The automated DL models (our proposed DAGMNet, DeepMedic, and Unet) achieved comparable lesion quantification performance to our experienced evaluators, because their agreement with human delineation was close to the interevaluator agreement (Dice: 0.76 ± 0.14, as described in Methods). Among all the tested models, our proposed model showed the highest correlation between the contrast of the predicted lesion and the human-defined lesion, indicating the highest agreement with human evaluation. Still, we noticed circumstantial disagreements of our method with the human evaluators in 24 cases (5% of the testing set), in which the retrospective radiological evaluation favored the results of the automated segmentation, particularly regarding to the boundaries definition (Fig. 7H). Similarly, by reviewing the “false-positive subjects” (cases in which models’ predicted lesions but were initially classified as “not visible” lesions by visual radiological inspection), we identified 29 cases in which the lesion was identified in retrospect, in the light of our method’s prediction (example in Fig. 7I). This illustrates the possible advantages of automated methods in reliability and reproducibility.

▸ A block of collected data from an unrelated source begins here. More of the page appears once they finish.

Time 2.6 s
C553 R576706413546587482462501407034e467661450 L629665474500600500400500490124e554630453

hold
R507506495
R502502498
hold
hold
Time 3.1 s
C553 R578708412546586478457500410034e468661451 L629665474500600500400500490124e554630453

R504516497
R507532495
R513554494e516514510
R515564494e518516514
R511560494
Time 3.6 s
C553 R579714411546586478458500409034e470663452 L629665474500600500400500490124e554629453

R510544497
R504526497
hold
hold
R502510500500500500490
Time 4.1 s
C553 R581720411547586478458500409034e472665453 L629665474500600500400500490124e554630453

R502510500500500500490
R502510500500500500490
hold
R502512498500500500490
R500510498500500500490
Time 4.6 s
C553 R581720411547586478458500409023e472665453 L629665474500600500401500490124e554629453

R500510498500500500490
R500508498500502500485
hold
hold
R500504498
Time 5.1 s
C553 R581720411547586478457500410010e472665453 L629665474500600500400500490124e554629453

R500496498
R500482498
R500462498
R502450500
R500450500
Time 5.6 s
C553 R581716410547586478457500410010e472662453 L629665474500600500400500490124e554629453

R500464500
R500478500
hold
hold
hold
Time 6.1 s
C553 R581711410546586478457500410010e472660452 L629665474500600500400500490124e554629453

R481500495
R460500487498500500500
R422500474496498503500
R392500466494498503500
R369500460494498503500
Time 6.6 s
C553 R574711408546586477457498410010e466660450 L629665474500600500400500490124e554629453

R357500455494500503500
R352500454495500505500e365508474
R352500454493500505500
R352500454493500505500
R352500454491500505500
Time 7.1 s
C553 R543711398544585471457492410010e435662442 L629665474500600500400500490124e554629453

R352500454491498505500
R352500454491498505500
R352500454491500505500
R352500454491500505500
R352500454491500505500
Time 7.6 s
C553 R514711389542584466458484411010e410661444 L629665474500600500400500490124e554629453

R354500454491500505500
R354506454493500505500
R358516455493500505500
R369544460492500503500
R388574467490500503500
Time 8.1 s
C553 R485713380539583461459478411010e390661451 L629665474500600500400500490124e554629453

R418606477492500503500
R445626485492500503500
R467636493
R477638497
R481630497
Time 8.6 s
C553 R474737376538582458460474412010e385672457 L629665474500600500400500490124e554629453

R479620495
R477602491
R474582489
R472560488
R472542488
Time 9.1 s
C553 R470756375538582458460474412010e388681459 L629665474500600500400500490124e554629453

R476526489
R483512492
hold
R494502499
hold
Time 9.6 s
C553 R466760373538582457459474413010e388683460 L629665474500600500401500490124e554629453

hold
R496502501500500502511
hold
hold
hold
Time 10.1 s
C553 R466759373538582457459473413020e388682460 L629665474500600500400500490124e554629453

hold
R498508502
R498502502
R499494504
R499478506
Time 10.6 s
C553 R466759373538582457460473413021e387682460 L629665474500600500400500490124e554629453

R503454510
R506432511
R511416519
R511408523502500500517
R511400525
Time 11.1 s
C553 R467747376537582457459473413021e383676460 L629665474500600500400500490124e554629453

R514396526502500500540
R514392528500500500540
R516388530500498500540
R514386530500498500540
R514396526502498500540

In addition to be accurate on lesions detection and segmentation, robust to data perturbs (e.g., DWI artifacts, low-resolution sequences, low signal to noise ratio, heterogeneous datasets), and generalizable to external data, our proposed method is fast: it utilizes half of the memory required by its closest competitor, DeepMedic, inferring lesions in half of the time (less than a minute, in CPUs) (see Table 2). All these factors make it potentially suitable for real-time applications. Regardless of all these advantages, a method has no massive utility if only the developers or highly expert analysts are able to use it. Therefore, we made our method publicly accessible on https://www.nitrc.org/projects/ads51 and ref. 52 and readily useful to run in CPUs with a single command line, and minimal installation requirements. To the best of our knowledge, this study provides the first DL networks for lesion detection and segmentation, trained, and tested over 2000 clinical 3D images, available to users with different levels of access to computational resources and expertise, therefore representing a powerful tool for clinical and translational research.